On the Tarmac

On the Tarmac: a brief report of the EAG ‘Distinguished’ Lecture Tour of Eastern Europe 2012

I was both delighted but surprised when I was asked to be the EAG Distinguished Lecturer in Eastern Europe. Distinguished is not an adjective that has ever been closely associated with my activities. However, on contemplation of the broader meaning of the word, I did feel I might be up to the job of giving some talks that could easily be distinguished from those others might give. So I accepted the job. It also struck me that given the amount of international travel involved in modern academia, I had spent remarkably little time in the eastern part of my home continent. This was something to rectify and if coupled with some modest geochemical proselising might pass for work.


Unfortunately, my commitments of lecturing closer to home, in what transpired to be a packed autumn term, meant my eventual trip was rather more rushed that I would have liked. There was not to be the meandering, Tokai-sipping cruise down the Danube that I had initially conjured in my imagination. Instead, I became a temporary authority on flight connections in Eastern Europe and packed 4 cities and 6 talks into 6 days. I did briefly worry that I would, Bush-like, get confused as to which country I was in by day 2. I’m pleased to report this was never close to happening in the distinct and varied settings through which I passed.

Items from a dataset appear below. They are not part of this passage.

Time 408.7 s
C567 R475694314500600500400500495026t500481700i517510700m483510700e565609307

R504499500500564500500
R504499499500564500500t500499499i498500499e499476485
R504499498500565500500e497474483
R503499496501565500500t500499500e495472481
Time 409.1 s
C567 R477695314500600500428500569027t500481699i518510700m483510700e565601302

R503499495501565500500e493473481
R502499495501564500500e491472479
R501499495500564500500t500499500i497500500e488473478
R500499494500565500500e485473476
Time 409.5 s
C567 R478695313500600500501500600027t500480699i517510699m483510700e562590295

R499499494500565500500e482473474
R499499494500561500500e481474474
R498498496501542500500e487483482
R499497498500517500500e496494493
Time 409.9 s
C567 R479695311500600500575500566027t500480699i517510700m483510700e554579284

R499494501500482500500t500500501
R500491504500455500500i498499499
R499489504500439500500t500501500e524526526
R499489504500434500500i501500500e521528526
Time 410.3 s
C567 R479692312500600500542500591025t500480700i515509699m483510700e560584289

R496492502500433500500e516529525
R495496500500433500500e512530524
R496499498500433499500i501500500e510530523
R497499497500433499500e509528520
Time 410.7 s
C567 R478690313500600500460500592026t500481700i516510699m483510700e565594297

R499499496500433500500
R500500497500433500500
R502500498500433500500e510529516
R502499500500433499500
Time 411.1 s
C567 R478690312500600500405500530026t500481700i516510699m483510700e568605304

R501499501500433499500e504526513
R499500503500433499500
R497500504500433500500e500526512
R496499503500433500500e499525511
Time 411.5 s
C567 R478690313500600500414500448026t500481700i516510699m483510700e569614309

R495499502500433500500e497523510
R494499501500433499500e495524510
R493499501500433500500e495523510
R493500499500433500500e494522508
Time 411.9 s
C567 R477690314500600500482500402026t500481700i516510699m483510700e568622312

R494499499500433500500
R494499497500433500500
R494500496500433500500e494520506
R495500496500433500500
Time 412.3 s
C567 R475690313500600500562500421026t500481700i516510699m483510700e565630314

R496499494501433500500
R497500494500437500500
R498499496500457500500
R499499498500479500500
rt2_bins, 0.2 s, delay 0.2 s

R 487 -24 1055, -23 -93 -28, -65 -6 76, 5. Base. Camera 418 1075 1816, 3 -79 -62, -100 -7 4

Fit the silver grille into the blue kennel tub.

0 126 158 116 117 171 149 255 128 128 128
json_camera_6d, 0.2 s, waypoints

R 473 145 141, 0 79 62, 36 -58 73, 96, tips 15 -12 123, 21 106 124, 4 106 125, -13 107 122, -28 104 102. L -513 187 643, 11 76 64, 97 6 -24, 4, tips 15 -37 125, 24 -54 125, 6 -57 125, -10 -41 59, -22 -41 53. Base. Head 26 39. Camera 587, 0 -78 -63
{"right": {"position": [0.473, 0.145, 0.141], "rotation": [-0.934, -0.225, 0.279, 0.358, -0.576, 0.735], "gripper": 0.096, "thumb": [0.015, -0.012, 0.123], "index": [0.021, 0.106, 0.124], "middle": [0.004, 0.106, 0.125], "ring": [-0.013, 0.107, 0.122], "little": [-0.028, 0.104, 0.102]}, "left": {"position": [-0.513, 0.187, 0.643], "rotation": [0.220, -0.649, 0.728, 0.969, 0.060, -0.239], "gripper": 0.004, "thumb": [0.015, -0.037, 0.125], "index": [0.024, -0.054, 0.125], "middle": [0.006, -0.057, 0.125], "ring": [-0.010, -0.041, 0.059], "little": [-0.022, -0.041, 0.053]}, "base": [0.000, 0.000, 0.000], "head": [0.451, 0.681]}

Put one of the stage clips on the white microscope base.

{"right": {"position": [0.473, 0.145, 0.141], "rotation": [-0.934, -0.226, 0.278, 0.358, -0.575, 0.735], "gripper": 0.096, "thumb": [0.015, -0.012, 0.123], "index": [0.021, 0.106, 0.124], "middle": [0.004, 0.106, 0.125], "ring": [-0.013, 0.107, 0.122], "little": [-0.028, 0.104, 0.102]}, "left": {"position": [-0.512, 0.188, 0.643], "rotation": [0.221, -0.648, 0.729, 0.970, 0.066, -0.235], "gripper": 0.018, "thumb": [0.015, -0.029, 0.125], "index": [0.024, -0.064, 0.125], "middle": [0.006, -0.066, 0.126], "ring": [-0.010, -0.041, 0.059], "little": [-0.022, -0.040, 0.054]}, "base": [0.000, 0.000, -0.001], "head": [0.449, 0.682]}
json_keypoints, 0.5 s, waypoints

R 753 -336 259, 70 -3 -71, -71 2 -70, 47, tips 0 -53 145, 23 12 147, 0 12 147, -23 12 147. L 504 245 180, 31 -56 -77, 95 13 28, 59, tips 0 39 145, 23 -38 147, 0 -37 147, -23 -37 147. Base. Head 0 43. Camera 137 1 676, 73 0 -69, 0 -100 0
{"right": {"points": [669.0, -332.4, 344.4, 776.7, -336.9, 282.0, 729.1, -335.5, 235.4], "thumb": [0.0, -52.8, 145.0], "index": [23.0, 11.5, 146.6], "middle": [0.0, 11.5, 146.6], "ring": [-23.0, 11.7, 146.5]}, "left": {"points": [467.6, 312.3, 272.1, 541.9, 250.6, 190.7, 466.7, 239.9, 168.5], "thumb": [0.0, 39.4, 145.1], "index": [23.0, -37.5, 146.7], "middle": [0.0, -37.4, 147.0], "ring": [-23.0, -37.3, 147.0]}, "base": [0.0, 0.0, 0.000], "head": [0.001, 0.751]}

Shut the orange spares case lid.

My Odyssey started in a chilly, misty Warsaw. My host was Prof. Ewa Slaby (University of Warsaw and Polish Academy of Sciences), who brought to life the complexities of Polish history in a fascinating trip around the sights of the city. In dubious return, I presented two talks the next day at the University of Warsaw. I was very pleased to be able to present to a large group of students in one of these talks, who graciously smiled through my trying to find the right balance on the first airing of my presentation. I was even further rewarded with a group-signed memento of my visit.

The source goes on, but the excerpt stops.